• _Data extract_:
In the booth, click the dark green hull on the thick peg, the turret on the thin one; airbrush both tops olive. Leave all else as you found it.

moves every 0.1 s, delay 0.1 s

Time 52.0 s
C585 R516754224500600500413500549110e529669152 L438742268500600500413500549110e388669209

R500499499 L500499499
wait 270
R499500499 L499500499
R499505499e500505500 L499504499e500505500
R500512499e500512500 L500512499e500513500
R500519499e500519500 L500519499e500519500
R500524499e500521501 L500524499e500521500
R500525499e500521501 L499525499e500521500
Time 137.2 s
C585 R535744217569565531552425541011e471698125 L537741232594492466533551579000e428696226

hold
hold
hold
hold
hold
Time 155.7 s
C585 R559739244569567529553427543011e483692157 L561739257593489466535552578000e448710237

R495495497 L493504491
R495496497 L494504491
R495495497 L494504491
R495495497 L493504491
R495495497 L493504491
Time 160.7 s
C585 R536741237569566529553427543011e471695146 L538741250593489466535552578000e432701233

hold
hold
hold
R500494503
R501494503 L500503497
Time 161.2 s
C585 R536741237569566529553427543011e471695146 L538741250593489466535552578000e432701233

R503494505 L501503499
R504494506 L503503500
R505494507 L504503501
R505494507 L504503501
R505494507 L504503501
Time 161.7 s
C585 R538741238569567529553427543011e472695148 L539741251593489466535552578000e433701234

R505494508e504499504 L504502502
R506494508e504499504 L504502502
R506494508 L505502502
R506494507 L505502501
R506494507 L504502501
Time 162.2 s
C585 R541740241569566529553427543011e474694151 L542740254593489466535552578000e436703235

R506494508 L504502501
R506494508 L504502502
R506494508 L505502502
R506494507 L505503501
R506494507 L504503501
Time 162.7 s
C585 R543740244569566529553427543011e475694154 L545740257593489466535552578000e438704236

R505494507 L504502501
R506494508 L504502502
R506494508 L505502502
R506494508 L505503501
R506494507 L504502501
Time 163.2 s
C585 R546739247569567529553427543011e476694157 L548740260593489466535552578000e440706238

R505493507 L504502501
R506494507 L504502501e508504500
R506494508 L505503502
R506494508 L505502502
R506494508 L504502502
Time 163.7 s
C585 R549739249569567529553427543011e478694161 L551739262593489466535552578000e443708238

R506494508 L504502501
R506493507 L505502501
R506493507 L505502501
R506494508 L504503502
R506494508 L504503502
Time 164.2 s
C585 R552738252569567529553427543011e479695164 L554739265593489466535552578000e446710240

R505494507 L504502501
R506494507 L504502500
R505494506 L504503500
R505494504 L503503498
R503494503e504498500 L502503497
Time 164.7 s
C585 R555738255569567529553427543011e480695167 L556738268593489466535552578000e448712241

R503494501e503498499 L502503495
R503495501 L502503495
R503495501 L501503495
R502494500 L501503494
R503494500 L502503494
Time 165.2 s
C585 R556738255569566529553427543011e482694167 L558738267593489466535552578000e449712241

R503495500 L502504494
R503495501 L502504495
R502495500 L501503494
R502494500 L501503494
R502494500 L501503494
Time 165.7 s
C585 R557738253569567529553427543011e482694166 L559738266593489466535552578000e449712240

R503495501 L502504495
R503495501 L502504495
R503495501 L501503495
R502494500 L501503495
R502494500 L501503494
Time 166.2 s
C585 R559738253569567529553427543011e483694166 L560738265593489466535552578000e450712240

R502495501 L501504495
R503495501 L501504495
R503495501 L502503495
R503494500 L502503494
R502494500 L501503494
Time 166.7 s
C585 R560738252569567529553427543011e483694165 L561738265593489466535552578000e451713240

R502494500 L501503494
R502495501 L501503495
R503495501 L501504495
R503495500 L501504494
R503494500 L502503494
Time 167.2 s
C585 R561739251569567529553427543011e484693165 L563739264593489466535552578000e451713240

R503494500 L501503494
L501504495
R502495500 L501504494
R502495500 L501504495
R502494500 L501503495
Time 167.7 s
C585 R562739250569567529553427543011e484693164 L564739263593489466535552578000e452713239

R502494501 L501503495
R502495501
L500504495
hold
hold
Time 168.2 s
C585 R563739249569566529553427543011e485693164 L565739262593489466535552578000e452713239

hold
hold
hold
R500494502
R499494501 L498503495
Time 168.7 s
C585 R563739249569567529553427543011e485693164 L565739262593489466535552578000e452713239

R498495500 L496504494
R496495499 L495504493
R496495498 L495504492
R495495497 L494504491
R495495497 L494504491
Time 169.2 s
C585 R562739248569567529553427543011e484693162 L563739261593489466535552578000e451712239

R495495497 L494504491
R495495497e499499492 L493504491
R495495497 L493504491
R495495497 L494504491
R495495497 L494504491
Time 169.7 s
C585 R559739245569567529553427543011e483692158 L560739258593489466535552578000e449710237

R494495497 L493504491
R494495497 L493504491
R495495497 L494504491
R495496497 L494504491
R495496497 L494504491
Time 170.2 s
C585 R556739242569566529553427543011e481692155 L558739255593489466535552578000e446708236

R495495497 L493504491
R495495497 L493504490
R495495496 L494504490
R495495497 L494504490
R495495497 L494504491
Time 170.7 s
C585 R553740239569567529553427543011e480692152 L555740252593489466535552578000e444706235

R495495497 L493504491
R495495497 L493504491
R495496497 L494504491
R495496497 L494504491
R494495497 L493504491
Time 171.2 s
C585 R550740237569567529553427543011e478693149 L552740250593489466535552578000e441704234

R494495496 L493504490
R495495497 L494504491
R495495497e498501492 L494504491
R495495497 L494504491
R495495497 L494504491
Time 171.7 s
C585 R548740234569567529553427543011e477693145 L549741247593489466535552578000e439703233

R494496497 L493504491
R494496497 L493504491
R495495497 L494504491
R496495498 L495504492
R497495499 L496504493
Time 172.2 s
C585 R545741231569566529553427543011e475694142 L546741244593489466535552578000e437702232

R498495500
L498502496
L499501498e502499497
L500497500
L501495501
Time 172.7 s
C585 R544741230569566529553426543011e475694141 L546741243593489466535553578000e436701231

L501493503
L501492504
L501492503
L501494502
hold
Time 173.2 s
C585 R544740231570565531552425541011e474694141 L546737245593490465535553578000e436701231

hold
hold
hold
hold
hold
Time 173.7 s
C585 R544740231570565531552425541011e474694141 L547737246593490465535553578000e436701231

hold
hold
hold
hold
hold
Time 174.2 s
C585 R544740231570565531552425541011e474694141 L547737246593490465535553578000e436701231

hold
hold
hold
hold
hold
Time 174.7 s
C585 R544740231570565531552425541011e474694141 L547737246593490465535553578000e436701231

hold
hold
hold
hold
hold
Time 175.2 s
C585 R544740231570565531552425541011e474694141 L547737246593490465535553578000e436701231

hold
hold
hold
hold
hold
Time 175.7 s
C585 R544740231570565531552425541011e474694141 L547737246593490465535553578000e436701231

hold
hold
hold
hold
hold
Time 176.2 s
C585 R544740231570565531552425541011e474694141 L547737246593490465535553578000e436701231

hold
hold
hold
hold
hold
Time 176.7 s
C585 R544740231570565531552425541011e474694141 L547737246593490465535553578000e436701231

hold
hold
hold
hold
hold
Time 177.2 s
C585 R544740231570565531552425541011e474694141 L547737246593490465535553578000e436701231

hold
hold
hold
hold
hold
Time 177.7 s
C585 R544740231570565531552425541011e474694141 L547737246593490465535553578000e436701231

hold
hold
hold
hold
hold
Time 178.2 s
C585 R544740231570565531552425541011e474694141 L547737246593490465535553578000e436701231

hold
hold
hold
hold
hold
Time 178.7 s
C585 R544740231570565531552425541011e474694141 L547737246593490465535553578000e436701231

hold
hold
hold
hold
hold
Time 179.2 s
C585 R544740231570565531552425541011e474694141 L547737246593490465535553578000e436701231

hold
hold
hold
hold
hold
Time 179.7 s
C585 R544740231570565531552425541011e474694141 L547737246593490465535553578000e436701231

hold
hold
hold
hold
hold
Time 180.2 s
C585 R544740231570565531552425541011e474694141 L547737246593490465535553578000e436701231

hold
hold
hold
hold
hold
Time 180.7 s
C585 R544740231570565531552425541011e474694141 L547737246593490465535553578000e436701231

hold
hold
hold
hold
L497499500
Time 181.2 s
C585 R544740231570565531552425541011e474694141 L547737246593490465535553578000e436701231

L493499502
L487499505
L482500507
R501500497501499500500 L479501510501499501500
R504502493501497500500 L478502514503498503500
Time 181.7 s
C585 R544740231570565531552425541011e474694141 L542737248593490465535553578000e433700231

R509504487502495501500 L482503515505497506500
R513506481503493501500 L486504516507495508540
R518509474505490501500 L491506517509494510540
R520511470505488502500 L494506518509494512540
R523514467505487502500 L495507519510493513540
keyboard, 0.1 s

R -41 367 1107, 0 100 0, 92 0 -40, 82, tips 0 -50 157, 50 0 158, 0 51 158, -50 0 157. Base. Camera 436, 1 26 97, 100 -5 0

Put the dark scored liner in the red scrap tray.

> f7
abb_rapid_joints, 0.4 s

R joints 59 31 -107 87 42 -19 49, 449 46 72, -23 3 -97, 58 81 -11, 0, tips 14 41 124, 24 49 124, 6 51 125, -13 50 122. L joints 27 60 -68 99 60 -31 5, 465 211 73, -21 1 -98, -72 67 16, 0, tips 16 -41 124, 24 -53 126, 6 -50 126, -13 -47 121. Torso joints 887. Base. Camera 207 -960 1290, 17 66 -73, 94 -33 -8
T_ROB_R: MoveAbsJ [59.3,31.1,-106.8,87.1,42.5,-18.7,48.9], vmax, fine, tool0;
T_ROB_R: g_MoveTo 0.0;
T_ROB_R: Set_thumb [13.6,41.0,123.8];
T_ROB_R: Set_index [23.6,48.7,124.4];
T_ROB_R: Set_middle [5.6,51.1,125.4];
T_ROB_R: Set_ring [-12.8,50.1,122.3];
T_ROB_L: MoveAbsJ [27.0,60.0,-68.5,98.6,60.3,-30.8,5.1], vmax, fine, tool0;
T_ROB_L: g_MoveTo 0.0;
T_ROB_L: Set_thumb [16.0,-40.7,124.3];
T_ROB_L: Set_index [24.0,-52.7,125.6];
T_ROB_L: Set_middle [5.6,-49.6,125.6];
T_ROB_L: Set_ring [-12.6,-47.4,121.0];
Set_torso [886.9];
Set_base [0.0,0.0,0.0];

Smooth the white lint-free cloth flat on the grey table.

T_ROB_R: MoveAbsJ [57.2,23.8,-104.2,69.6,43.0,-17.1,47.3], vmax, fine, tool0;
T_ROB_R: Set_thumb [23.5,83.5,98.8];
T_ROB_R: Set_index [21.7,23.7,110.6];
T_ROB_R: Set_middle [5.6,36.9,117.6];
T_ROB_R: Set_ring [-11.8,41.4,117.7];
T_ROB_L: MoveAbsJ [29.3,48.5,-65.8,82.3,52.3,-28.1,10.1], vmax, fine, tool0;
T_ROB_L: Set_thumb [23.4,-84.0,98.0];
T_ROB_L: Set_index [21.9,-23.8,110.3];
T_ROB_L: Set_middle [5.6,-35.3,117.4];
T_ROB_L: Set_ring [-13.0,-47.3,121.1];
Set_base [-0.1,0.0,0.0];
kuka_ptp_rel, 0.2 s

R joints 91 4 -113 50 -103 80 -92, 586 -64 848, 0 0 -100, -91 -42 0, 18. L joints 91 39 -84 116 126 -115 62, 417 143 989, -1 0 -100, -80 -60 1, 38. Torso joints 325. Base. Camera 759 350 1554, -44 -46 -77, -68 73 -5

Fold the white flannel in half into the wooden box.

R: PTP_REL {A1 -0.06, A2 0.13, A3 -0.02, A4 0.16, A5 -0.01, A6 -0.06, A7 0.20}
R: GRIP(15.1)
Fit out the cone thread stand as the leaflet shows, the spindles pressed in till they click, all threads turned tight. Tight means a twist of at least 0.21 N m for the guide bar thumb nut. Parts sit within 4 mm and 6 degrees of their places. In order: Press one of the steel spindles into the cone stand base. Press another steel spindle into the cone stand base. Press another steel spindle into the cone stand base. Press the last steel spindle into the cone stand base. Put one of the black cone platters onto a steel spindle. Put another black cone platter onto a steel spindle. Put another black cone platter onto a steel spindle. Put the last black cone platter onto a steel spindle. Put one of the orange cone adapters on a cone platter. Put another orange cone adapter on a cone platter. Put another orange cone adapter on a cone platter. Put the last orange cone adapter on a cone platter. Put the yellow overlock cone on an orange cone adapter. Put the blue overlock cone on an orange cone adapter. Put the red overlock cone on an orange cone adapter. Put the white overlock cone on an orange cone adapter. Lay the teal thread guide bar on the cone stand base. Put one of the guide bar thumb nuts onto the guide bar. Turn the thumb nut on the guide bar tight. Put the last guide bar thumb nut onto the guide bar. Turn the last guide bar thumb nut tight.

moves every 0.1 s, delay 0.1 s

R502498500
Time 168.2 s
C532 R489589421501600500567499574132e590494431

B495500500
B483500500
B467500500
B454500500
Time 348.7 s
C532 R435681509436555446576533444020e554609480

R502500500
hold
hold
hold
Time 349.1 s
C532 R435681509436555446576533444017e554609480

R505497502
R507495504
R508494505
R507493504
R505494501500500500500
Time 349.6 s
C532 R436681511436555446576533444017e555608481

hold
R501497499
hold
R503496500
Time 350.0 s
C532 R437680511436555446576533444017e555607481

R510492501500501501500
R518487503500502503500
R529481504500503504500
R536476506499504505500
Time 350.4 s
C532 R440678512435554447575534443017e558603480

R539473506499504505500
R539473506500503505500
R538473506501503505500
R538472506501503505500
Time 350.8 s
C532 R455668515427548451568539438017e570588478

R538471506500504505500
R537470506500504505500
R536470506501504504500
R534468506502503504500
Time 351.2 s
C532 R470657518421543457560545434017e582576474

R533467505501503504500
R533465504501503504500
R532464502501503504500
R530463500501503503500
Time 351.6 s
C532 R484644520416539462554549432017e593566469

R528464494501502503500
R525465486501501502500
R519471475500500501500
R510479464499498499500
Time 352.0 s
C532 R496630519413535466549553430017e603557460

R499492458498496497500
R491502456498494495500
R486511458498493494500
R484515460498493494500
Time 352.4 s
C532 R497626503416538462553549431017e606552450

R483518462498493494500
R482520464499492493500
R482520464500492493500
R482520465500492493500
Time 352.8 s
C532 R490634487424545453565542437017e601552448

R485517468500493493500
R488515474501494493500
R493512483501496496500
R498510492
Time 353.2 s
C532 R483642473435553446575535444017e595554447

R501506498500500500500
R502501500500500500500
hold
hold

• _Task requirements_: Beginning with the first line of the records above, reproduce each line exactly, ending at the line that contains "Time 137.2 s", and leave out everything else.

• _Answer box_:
In the booth, click the dark green hull on the thick peg, the turret on the thin one; airbrush both tops olive. Leave all else as you found it.

moves every 0.1 s, delay 0.1 s

Time 52.0 s
C585 R516754224500600500413500549110e529669152 L438742268500600500413500549110e388669209

R500499499 L500499499
wait 270
R499500499 L499500499
R499505499e500505500 L499504499e500505500
R500512499e500512500 L500512499e500513500
R500519499e500519500 L500519499e500519500
R500524499e500521501 L500524499e500521500
R500525499e500521501 L499525499e500521500
Time 137.2 s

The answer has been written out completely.